In a new Terminator universe that makes fanciful leaps from the old, Arnold Schwarzenegger’s geriatric, family friendly T-800 is an all-knowing font of exposition, who mystifyingly has all the historical, biographical and scientific knowledge required to destroy its creator. That’s quite a punt on Skynet’s part – sending infiltration units into the field with that virtual Aladdin’s cave in their brains. What if such a unit was captured and reprogrammed? You’d think a super-intelligent computer would try and rectify its mistake by sending an advanced Terminator to shut down the old model, as its enemies are useless without it, but the target remains a few ignorant humans.
That Kalogridis and Lussier’s script retrospectively weakens Cameron’s original by bringing the backstory to the foreground and inadvertently interrogating its logic, is not in doubt, early scenes exposing the ontological paradox at the story’s heart. Cameron was smart to keep the tech in the margin; his movies weren’t about the rudiments of time travel, just existential brushstrokes like self-determination. Genisys, in a bid to service its mercenary reboot plot, contorts wildly and talks like a snake oil salesman.
It’s a bad move to focus on John Connor’s assault on Skynet’s time weapon, as it begs the question of how he knew what lay within a protected facility in the first place. No talk of Bothan spies here. He also appears to know everything about it, which isn’t bad for a well organised grunt. His mother and the good Terminator told him, you say? But who told them? And so we get into the kind of thorny, circular plot territory that ruins movies, the use of which is unfortunately underlined by the presence of Doctor Who’s Matt Smith. His plot holes come with him.
Said holes could fill ten reviews, and each and every member of the audience who isn’t distracted by ill-advised references to Michael Bay movies and trite attempts at humour will have their own list (topped by how did the T-John Connor, whose body is metallic, time travel?). But the real story of Terminator Genisys isn’t the idiot plotting and empty pyrotechnics, it’s the choices the filmmakers have made with the old characters, ruining them with a certain flippancy.
Never in your Terminator-loving life did you imagine you’d watch a sequel in which a young Sarah had a lovingly crafted child sketch of a T-800 on her wall, or that a plot twist would mean she effectively had both a Terminator father and Terminator son. Never, you thought in your naivety, would you hear Kyle Reese say of a T-800, “he loved you”, or hear the murder droid lament, “I can’t kill Sarah Connor”. Well maybe he can’t but there’s nothing to stop us killing ourselves. In fact there’s so many of these legacy corroding moments in Genisys that you’re left feeling like Hamilton’s heroine in T2 at the moment her flesh was torn from her bones by a nuclear blast.
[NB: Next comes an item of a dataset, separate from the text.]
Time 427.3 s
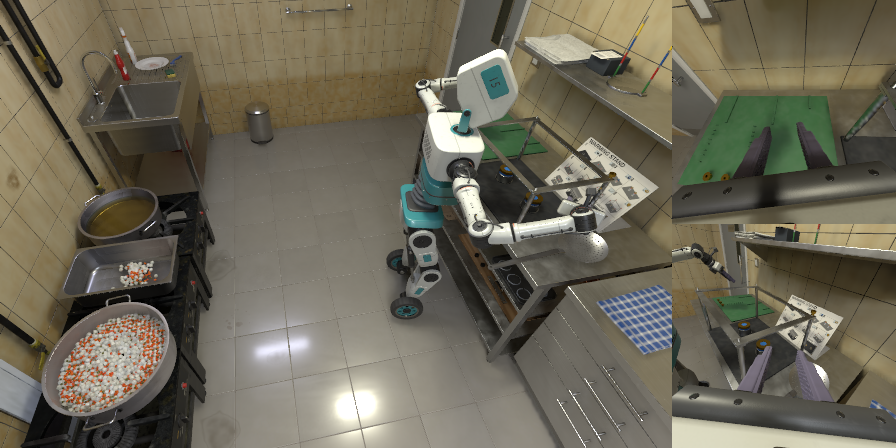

Two sequels are threatened. Isn’t it time someone stripped off, got in their time machine and put a stop to all this?
It’s very very sad that this movie has been built, and subsequently sold on, attempts to ape a consciously superior original. Like the film makers are saying, “if we remake scenes wholesale, sprinkle the same dialog, and generally make this as derivative as possible, we can call it a homage”. So it defaults to being an imitation, a sad fan fiction. Two tragic conclusions, here:
1: The best bits of a franchise are the scenes we’ve already seen.
2: That the movie isn’t supposed to be very good in the first place is now considered a strength.
I’ve seen people defending this by saying “well, of course you’ll be disappointed if you expect it to be as good as the first ones”. Case in point.
I went in expecting nothing…which was fortunate; and it was a reduced matinee…which was more fortunate.
Your review made me laugh myself to stitches..it was more entertaining than the entire movie!! Thank you!